The FDA agreed with Promontory's proposed dosing regimen for the Phase 3 trial, which aligns with the agency's Project Optimus initiative focused on dose optimization in oncology drug development. Agreement was also reached on the study design, endpoints, proposed comparator, and statistical framework for the pivotal trial.
Significantly, the FDA approved Promontory's proposal for an interim analysis, which could provide a pathway for drug approval prior to the full completion of the Phase 3 study. This approach could potentially accelerate patient access to the therapy if interim results demonstrate sufficient efficacy and safety.
Phase 2 Clinical Development Program
The recently completed Phase 2 study that formed the basis for the EOP2 meeting was a proof-of-concept and dose optimization trial conducted across sites in the United States and France. The study evaluated PT-112 monotherapy in patients with advanced mCRPC and included three randomized dosing arms to determine the optimal therapeutic dose.
Immune response biomarker data from this trial were recently presented at the American Association of Cancer Research (AACR) 2025 Annual Meeting. The company has announced that preliminary clinical outcomes from the Phase 2 study will be presented on June 2nd at the upcoming American Society of Clinical Oncology (ASCO) 2025 Annual Meeting.
Next Steps in Regulatory Process
Following the successful FDA meeting, Promontory will prepare its full Phase 3 study submission for final regulatory review based on the FDA's guidance. The company also plans to conduct similar meetings with international regulatory authorities to align on global development strategy.
"This successful End of Phase 2 meeting represents a significant milestone in our development program for PT-112," said a company representative. "The FDA's agreement on our proposed Phase 3 trial design, including the potential for an accelerated approval pathway through interim analysis, validates our approach and brings us one step closer to potentially offering a new treatment option for patients with metastatic castration-resistant prostate cancer."
About PT-112 and the Unmet Need in mCRPC
PT-112 is a small molecule with anti-cancer immune effects. Clinical data generated across six studies have demonstrated both single-agent and combination anti-cancer activity, along with what the company describes as "an attractive tolerability profile."

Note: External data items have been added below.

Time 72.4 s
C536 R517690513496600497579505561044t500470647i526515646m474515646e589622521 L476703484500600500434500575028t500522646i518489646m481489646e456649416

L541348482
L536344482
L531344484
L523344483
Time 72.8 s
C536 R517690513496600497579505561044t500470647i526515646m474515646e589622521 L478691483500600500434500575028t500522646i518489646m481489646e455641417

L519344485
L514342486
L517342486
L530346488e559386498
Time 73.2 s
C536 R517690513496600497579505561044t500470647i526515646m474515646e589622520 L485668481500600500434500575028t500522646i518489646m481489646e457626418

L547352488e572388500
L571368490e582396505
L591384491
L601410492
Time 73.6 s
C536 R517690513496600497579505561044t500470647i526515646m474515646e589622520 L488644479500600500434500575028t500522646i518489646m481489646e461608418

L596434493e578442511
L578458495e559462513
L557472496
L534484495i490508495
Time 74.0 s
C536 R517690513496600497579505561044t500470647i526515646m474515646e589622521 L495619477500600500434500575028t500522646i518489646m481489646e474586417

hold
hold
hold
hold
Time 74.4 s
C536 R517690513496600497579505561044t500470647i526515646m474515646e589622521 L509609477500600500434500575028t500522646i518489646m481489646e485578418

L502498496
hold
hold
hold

Metastatic castration-resistant prostate cancer represents a significant unmet medical need. Despite advances in treatment options, mCRPC remains a challenging disease with limited effective therapies once patients progress on standard treatments. Prostate cancer is the second leading cause of cancer death in American men, with the metastatic castration-resistant form representing the most advanced stage of the disease.
Broader Development Program
Beyond prostate cancer, Promontory is also evaluating PT-112 in other indications. The company currently has an active Phase 2 trial underway at the National Cancer Institute under a Collaborative Research and Development Agreement. This study is assessing PT-112 monotherapy in thymic epithelial tumors, a rare disease with no FDA-approved treatments. Promontory holds FDA Orphan Drug designation for PT-112 in this indication.

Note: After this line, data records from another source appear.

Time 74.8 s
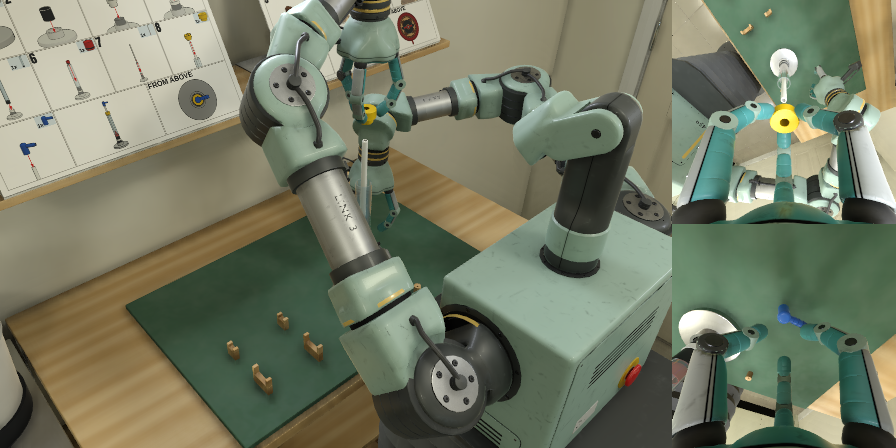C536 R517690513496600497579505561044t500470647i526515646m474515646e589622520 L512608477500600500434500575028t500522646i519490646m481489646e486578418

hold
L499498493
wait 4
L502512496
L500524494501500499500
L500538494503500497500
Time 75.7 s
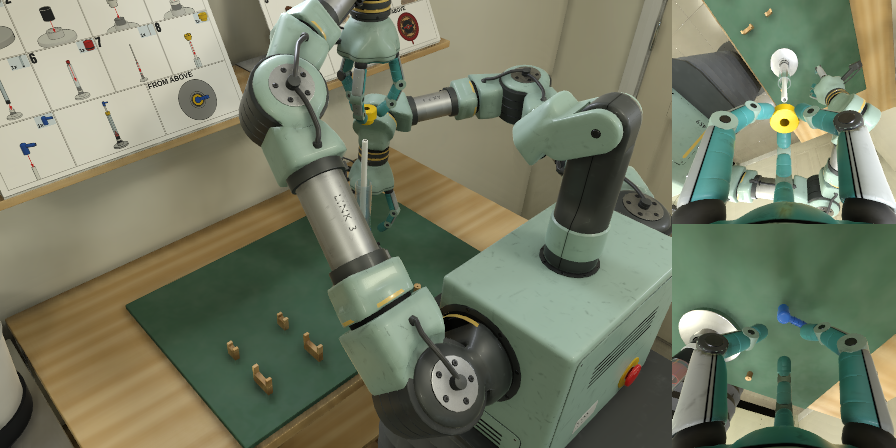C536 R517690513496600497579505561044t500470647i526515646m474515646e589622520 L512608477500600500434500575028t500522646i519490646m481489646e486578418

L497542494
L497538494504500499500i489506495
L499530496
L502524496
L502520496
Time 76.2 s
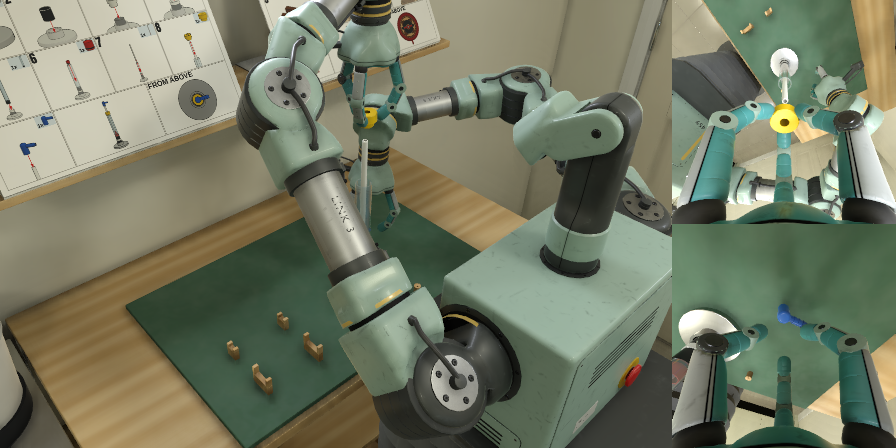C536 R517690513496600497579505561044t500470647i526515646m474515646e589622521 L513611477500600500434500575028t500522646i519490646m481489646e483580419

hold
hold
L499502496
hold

Promontory Therapeutics is a privately held, clinical-stage drug development company based in New York. The company focuses on developing small molecules with anti-cancer immune effects and has conducted research and development programs across the United States, Europe, and Asia. Recently, as part of its clinical expansion into France, Promontory was selected as the first international company member of the Paris-Saclay Cancer Cluster, Europe's emerging biotech hub for oncology.